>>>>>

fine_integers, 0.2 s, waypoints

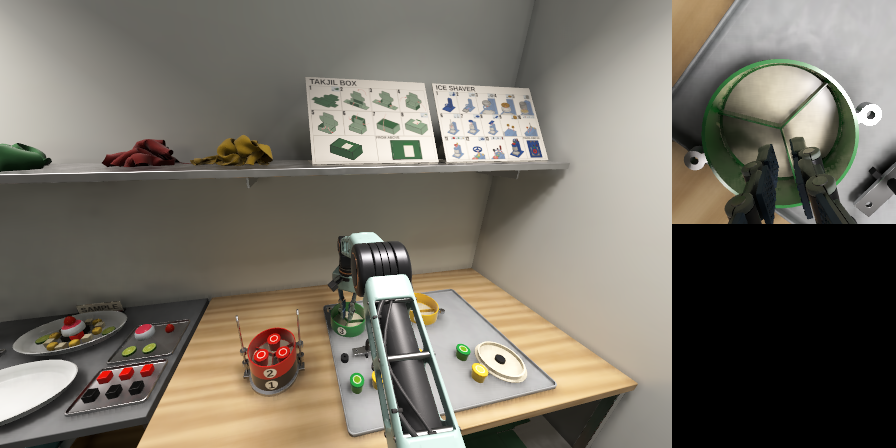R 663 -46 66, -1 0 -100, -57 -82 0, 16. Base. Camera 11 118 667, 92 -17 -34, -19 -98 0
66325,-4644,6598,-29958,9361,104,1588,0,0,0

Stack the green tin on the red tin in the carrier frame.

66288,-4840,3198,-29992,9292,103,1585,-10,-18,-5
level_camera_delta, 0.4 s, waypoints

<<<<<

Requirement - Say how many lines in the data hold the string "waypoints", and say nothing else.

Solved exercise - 2